Umm Zaki's son Moataz, 15, was supposed to begin tenth grade. Instead he woke up in their tent in Deir al-Balah in central Gaza and was sent to fetch a container of water from more than a kilometer away.

"Usually, such a day would be a day of celebration, seeing the children in the new uniform, going to school, and dreaming of becoming doctors and engineers.

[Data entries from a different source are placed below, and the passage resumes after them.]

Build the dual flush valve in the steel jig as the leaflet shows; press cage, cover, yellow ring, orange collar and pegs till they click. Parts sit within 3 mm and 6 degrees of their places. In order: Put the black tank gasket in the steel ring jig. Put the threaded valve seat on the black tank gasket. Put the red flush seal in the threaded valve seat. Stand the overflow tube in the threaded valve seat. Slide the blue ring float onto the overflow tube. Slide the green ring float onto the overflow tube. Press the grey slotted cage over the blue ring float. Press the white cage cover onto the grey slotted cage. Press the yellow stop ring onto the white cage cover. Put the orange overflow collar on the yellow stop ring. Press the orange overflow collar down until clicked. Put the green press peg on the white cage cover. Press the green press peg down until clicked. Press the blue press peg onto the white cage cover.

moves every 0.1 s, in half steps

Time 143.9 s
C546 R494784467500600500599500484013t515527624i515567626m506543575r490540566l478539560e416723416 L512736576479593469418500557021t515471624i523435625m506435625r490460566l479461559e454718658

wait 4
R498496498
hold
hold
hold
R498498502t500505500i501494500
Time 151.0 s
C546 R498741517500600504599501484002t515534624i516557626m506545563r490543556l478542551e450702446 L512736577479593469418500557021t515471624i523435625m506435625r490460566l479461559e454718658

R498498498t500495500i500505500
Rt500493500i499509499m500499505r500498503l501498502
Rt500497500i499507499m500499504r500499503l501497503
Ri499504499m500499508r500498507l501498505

Today all we hope is that the war ends before we lose any of them," the mother of five told Reuters by text message.

The Palestinian Education Ministry said all Gaza schools were shut and 90% of them had been destroyed or damaged in Israel's assault on the territory, launched after Hamas gunmen attacked Israeli towns in October last year.

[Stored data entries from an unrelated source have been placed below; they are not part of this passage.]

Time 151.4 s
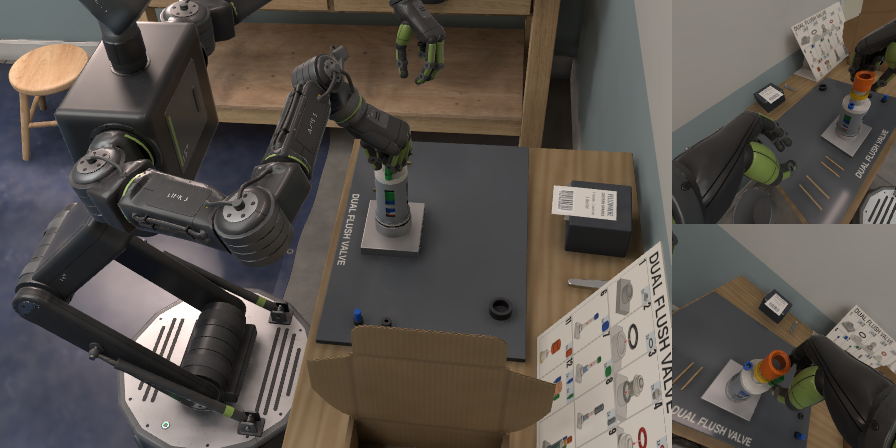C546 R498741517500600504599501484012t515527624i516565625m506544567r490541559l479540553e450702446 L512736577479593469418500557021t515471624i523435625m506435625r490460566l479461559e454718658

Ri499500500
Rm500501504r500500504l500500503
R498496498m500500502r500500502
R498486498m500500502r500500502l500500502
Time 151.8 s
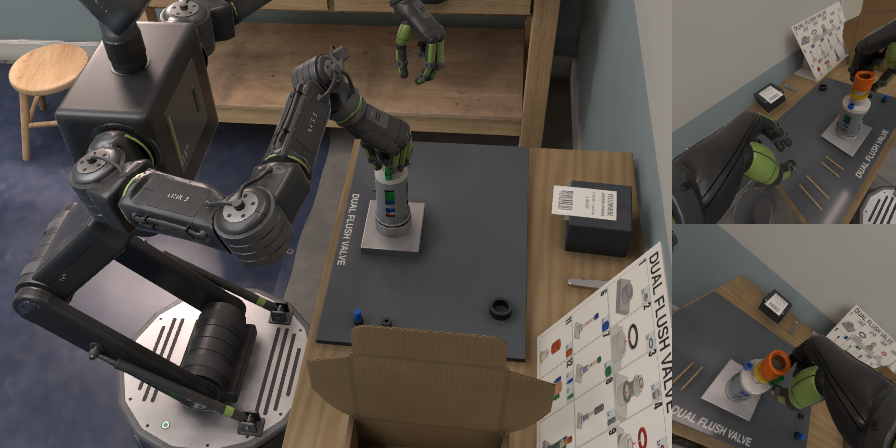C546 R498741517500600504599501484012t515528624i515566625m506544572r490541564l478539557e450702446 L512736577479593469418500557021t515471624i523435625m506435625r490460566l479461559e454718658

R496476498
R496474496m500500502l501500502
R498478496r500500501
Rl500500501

The UN Palestinian aid agency UNRWA, which runs around half of Gaza's schools, has turned as many of them as it can into emergency shelters housing thousands of displaced families.

"The longer the children stay out of school the more difficult it is for them to catch up on their lost learning and the more prone they are to becoming a lost generation, falling prey to exploitation including child marriage, child labor, and recruitment into armed groups," UNRWA Director of Communications Juliette Touma told Reuters.

In addition to the 625,000 Gazans already registered for school who would be missing classes, another 58,000 six-year-olds should have registered to start first grade this year, the education ministry said.

Last month, UNRWA launched a back-to-learning program in 45 of its shelters, with teachers setting up games, drama, arts, music and sports activities to help with children's mental health.

'THE SPECIFIED AREA HAS BEEN WARNED'

Nearly all of Gaza's 2.3 million people have been forced from their homes at least once, and some have had to flee as many as 10 times.

In the latest evacuation order, Israel told residents of an area in the northern Gaza Strip they must leave their homes, following the firing of rockets into southern Israel the previous day.

"To all those in the specified area. Terrorist organizations are once again firing rockets at the State of Israel and carrying out terrorist acts from this area. The specified area has been warned many times in the past. The specified area is considered a dangerous combat zone," an Israeli military spokesperson said in Arabic on X.

The United Nations urged Palestinians in the northern Gaza Strip to attend medical facilities to get children under the age of 10 years old vaccinated against polio. Limited pauses in fighting have been held to allow the vaccination campaign, which aims to reach 640,000 children in Gaza after the territory's first polio case in around 25 years.

UN officials said the campaign in the southern and central Gaza Strip had so far reached more than half of the children there needing the drops. A second round of vaccination will be required four weeks after the first.

Health officials said on Monday two separate Israeli airstrikes had killed seven people in central Gaza, while another strike killed one man in Khan Younis further south.

The armed wings of Hamas and the Islamic Jihad said they fought against Israeli forces in several areas across the Gaza Strip with anti-tank rockets and mortar fire.

The Israeli military said forces continued to dismantle military infrastructure and killed dozens of fighters in the past days, including senior Hamas and Islamic Jihad commanders.

The war was triggered on Oct. 7 when the Hamas group that ran Gaza attacked Israel, killing 1,200 and taking about 250 hostages, according to Israeli tallies. Israel's subsequent assault on Gaza has killed more than 40,900 Palestinians, according to the enclave's health ministry.

The two warring sides each blame the other for the failure so far to reach a ceasefire that would end the fighting and see the release of hostages.